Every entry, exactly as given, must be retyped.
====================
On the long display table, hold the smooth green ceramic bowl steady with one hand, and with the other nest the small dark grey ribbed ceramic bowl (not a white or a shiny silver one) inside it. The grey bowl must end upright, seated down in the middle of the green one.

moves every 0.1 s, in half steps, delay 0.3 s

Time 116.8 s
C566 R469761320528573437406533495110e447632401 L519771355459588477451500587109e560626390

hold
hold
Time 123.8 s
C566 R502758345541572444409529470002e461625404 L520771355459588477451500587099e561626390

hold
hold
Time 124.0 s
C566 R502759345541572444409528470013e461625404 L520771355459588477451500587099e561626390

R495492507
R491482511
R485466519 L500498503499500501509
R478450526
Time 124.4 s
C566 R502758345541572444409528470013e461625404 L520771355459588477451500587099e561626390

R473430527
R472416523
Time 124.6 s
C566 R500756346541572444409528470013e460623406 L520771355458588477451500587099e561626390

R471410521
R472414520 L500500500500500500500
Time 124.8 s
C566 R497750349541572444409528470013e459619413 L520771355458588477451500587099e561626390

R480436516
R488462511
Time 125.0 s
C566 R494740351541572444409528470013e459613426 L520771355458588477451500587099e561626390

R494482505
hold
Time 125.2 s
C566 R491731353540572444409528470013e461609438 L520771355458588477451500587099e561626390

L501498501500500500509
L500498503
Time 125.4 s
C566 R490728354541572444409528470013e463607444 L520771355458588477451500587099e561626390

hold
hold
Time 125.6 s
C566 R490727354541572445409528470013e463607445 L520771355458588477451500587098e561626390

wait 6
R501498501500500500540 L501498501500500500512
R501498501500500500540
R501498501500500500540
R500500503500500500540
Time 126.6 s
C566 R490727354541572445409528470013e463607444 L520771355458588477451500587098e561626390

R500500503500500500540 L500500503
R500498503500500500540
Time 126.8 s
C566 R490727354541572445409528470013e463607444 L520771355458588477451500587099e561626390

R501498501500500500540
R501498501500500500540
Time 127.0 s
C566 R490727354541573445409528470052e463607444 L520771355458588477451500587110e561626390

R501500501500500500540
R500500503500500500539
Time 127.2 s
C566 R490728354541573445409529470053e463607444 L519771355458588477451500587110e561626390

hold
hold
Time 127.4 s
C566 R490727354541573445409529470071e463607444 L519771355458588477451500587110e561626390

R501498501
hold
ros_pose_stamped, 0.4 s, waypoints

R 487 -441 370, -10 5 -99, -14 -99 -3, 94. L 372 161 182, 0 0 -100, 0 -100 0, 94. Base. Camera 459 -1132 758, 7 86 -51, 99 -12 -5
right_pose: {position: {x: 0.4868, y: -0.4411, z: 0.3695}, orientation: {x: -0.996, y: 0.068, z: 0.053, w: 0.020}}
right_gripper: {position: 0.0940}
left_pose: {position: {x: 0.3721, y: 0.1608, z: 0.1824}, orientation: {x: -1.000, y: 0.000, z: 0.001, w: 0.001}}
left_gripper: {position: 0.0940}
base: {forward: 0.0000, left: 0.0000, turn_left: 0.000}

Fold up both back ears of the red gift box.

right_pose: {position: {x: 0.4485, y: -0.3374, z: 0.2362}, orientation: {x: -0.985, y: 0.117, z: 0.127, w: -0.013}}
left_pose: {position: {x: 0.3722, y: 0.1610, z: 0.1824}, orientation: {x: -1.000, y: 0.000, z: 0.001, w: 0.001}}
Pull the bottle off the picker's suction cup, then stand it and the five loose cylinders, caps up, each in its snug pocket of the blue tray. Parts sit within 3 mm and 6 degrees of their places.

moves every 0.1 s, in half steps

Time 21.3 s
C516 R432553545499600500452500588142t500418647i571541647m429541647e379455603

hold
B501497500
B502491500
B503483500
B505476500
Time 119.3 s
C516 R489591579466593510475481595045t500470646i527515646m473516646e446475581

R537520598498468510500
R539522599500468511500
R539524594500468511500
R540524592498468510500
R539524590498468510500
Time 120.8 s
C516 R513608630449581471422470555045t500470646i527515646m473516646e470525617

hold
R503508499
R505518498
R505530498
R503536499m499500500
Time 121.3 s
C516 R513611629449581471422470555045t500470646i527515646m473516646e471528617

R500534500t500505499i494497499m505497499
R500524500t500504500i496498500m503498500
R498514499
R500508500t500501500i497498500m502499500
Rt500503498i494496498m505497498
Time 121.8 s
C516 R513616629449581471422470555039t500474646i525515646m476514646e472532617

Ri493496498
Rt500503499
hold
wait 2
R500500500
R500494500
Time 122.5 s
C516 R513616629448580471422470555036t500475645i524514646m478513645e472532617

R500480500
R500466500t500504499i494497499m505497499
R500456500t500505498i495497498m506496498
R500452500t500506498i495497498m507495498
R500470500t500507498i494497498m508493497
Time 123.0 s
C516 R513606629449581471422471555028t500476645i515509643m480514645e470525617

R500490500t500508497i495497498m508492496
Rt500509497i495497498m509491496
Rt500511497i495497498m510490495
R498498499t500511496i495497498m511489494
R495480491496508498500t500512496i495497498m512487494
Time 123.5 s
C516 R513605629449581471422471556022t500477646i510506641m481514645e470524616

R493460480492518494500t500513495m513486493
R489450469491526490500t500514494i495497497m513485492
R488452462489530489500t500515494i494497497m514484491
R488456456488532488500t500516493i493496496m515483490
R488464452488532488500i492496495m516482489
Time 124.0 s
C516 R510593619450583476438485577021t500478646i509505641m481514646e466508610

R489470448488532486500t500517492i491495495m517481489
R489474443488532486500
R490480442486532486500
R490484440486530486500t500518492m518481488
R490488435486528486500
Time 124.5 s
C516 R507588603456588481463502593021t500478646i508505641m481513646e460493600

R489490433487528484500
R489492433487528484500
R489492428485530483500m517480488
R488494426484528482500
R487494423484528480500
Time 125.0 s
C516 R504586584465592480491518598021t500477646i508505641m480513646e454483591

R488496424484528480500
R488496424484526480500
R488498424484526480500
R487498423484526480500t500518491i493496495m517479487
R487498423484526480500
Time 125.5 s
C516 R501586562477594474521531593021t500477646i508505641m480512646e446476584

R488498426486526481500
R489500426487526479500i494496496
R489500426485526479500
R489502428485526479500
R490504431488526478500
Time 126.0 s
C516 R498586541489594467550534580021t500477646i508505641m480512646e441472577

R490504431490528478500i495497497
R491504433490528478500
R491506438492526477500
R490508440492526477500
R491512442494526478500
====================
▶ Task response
On the long display table, hold the smooth green ceramic bowl steady with one hand, and with the other nest the small dark grey ribbed ceramic bowl (not a white or a shiny silver one) inside it. The grey bowl must end upright, seated down in the middle of the green one.

moves every 0.1 s, in half steps, delay 0.3 s

Time 116.8 s
C566 R469761320528573437406533495110e447632401 L519771355459588477451500587109e560626390

hold
hold
Time 123.8 s
C566 R502758345541572444409529470002e461625404 L520771355459588477451500587099e561626390

hold
hold
Time 124.0 s
C566 R502759345541572444409528470013e461625404 L520771355459588477451500587099e561626390

R495492507
R491482511
R485466519 L500498503499500501509
R478450526
Time 124.4 s
C566 R502758345541572444409528470013e461625404 L520771355459588477451500587099e561626390

R473430527
R472416523
Time 124.6 s
C566 R500756346541572444409528470013e460623406 L520771355458588477451500587099e561626390

R471410521
R472414520 L500500500500500500500
Time 124.8 s
C566 R497750349541572444409528470013e459619413 L520771355458588477451500587099e561626390

R480436516
R488462511
Time 125.0 s
C566 R494740351541572444409528470013e459613426 L520771355458588477451500587099e561626390

R494482505
hold
Time 125.2 s
C566 R491731353540572444409528470013e461609438 L520771355458588477451500587099e561626390

L501498501500500500509
L500498503
Time 125.4 s
C566 R490728354541572444409528470013e463607444 L520771355458588477451500587099e561626390

hold
hold
Time 125.6 s
C566 R490727354541572445409528470013e463607445 L520771355458588477451500587098e561626390

wait 6
R501498501500500500540 L501498501500500500512
R501498501500500500540
R501498501500500500540
R500500503500500500540
Time 126.6 s
C566 R490727354541572445409528470013e463607444 L520771355458588477451500587098e561626390

R500500503500500500540 L500500503
R500498503500500500540
Time 126.8 s
C566 R490727354541572445409528470013e463607444 L520771355458588477451500587099e561626390

R501498501500500500540
R501498501500500500540
Time 127.0 s
C566 R490727354541573445409528470052e463607444 L520771355458588477451500587110e561626390

R501500501500500500540
R500500503500500500539
Time 127.2 s
C566 R490728354541573445409529470053e463607444 L519771355458588477451500587110e561626390

hold
hold
Time 127.4 s
C566 R490727354541573445409529470071e463607444 L519771355458588477451500587110e561626390

R501498501
hold
ros_pose_stamped, 0.4 s, waypoints

R 487 -441 370, -10 5 -99, -14 -99 -3, 94. L 372 161 182, 0 0 -100, 0 -100 0, 94. Base. Camera 459 -1132 758, 7 86 -51, 99 -12 -5
right_pose: {position: {x: 0.4868, y: -0.4411, z: 0.3695}, orientation: {x: -0.996, y: 0.068, z: 0.053, w: 0.020}}
right_gripper: {position: 0.0940}
left_pose: {position: {x: 0.3721, y: 0.1608, z: 0.1824}, orientation: {x: -1.000, y: 0.000, z: 0.001, w: 0.001}}
left_gripper: {position: 0.0940}
base: {forward: 0.0000, left: 0.0000, turn_left: 0.000}

Fold up both back ears of the red gift box.

right_pose: {position: {x: 0.4485, y: -0.3374, z: 0.2362}, orientation: {x: -0.985, y: 0.117, z: 0.127, w: -0.013}}
left_pose: {position: {x: 0.3722, y: 0.1610, z: 0.1824}, orientation: {x: -1.000, y: 0.000, z: 0.001, w: 0.001}}
Pull the bottle off the picker's suction cup, then stand it and the five loose cylinders, caps up, each in its snug pocket of the blue tray. Parts sit within 3 mm and 6 degrees of their places.

moves every 0.1 s, in half steps

Time 21.3 s
C516 R432553545499600500452500588142t500418647i571541647m429541647e379455603

hold
B501497500
B502491500
B503483500
B505476500
Time 119.3 s
C516 R489591579466593510475481595045t500470646i527515646m473516646e446475581

R537520598498468510500
R539522599500468511500
R539524594500468511500
R540524592498468510500
R539524590498468510500
Time 120.8 s
C516 R513608630449581471422470555045t500470646i527515646m473516646e470525617

hold
R503508499
R505518498
R505530498
R503536499m499500500
Time 121.3 s
C516 R513611629449581471422470555045t500470646i527515646m473516646e471528617

R500534500t500505499i494497499m505497499
R500524500t500504500i496498500m503498500
R498514499
R500508500t500501500i497498500m502499500
Rt500503498i494496498m505497498
Time 121.8 s
C516 R513616629449581471422470555039t500474646i525515646m476514646e472532617

Ri493496498
Rt500503499
hold
wait 2
R500500500
R500494500
Time 122.5 s
C516 R513616629448580471422470555036t500475645i524514646m478513645e472532617

R500480500
R500466500t500504499i494497499m505497499
R500456500t500505498i495497498m506496498
R500452500t500506498i495497498m507495498
R500470500t500507498i494497498m508493497
Time 123.0 s
C516 R513606629449581471422471555028t500476645i515509643m480514645e470525617

R500490500t500508497i495497498m508492496
Rt500509497i495497498m509491496
Rt500511497i495497498m510490495
R498498499t500511496i495497498m511489494
R495480491496508498500t500512496i495497498m512487494
Time 123.5 s
C516 R513605629449581471422471556022t500477646i510506641m481514645e470524616

R493460480492518494500t500513495m513486493
R489450469491526490500t500514494i495497497m513485492
R488452462489530489500t500515494i494497497m514484491
R488456456488532488500t500516493i493496496m515483490
R488464452488532488500i492496495m516482489
Time 124.0 s
C516 R510593619450583476438485577021t500478646i509505641m481514646e466508610

R489470448488532486500t500517492i491495495m517481489
R489474443488532486500
R490480442486532486500
R490484440486530486500t500518492m518481488
R490488435486528486500
Time 124.5 s
C516 R507588603456588481463502593021t500478646i508505641m481513646e460493600

R489490433487528484500
R489492433487528484500
R489492428485530483500m517480488
R488494426484528482500
R487494423484528480500
Time 125.0 s
C516 R504586584465592480491518598021t500477646i508505641m480513646e454483591

R488496424484528480500
R488496424484526480500
R488498424484526480500
R487498423484526480500t500518491i493496495m517479487
R487498423484526480500
Time 125.5 s
C516 R501586562477594474521531593021t500477646i508505641m480512646e446476584

R488498426486526481500
R489500426487526479500i494496496
R489500426485526479500
R489502428485526479500
R490504431488526478500
Time 126.0 s
C516 R498586541489594467550534580021t500477646i508505641m480512646e441472577

R490504431490528478500i495497497
R491504433490528478500
R491506438492526477500
R490508440492526477500
R491512442494526478500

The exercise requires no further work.